Mutations in a key brain protein known to underlie a form of Parkinson's disease (PD) wreaks its damage by stunting the normal growth and branching of neurons, researchers have found. They have pinpointed the malfunction of the protein made by mutant forms of the gene called LRRK2 and how it affects neurons, ultimately leading to their death. The loss of dopamine-producing neurons is central to the pathology of PD, and loss of connections among such neurons is an early feature of the PD disease process.
The researchers, Asa Abeliovich and colleagues at Columbia University, said their findings could lead to animal models for studying the form of PD and ultimately to new treatments for the disease. They reported their findings in the November 22, 2006, issue of the journal Neuron, published by Cell Press.
The researchers launched their study of LRRK2 because other scientists had identified mutations in the gene in an inherited form of PD that mimics the clinical and pathological features of the common sporadic form of the disease. LRRK2 stands for "leucine-rich repeat kinase-2," which means that the LRRK2 protein is an enzyme called a kinase--a biochemical switch that activates other proteins by attaching a molecule called a phosphate to them.

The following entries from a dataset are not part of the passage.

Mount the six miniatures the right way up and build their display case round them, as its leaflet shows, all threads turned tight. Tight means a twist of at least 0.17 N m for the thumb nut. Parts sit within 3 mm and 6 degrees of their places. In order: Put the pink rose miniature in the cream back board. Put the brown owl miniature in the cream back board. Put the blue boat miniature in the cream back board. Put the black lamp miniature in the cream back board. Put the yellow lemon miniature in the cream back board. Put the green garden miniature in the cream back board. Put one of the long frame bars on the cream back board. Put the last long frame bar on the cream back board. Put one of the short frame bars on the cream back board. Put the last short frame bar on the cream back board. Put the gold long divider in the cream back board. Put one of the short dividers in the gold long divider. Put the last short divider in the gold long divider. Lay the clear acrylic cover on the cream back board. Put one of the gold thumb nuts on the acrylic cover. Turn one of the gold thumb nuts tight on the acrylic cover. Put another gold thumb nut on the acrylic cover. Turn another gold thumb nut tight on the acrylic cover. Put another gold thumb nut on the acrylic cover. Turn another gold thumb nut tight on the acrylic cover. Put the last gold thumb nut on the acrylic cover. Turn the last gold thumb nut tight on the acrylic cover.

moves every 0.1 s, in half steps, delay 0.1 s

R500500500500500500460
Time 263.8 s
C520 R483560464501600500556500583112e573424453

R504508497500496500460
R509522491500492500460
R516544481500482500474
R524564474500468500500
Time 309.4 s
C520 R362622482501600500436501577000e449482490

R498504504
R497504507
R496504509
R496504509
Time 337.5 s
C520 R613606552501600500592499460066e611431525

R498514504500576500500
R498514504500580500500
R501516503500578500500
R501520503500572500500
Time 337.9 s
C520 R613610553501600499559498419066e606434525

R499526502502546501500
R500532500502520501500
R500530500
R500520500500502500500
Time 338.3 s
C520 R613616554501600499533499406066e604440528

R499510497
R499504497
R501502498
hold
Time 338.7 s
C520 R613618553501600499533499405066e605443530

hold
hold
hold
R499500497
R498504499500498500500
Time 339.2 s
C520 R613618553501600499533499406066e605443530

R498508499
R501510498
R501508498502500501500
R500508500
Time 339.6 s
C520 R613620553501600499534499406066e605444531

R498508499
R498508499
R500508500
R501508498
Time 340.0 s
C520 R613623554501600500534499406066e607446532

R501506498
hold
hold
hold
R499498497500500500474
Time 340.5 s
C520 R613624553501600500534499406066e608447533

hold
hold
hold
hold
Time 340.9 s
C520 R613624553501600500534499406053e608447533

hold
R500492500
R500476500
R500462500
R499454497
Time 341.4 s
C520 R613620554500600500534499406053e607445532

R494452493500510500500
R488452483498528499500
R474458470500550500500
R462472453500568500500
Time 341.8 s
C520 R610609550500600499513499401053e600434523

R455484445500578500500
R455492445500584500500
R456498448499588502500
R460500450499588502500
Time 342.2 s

In their experiments, when the researchers generated mutant forms of the enzyme, they discovered that the mutants showed higher-than-normal enzymatic kinase activity compared to the normal version. When they introduced the mutant forms into cultures of neurons, they saw a reduction in the growth and branching of the neurons. Such growth is critical for the neurons to establish and maintain connections with one another in the brain's neural circuitry. The researchers also found that cultured neurons with mutant LRRK2 enzymes showed reduced survival.
The researchers analyzed the function of the mutant proteins, establishing that it was the "triggering" kinase segment of the protein that was central to the enzyme's defective function.
The pathology of PD caused by mutated LRRK2 also includes formation of abnormal deposits, or "inclusions," in the neurons. Similarly, Abeliovich and his colleagues found that the mutant LRRK2 proteins they created also caused such inclusions in the brain cell cultures.
What's more, when the researchers introduced the mutant form of LRRK2 into the adult rat brain, they saw the same stunting of growth of dopamine-producing neurons and production of abnormal inclusions. Finally, when they introduced the mutant LRRK2 into embryonic rat brain, they saw a reduction of length and branching of neuronal wiring during brain development.
The researchers wrote that their findings offer "a useful animal model for early LRRK2-associated disease." They concluded that their techniques of introducing the mutated gene could lead to a primate model for the form of PD. "These cellular and animal models may promote the discovery of effective therapeutics for LRRK2-associated disease," they wrote.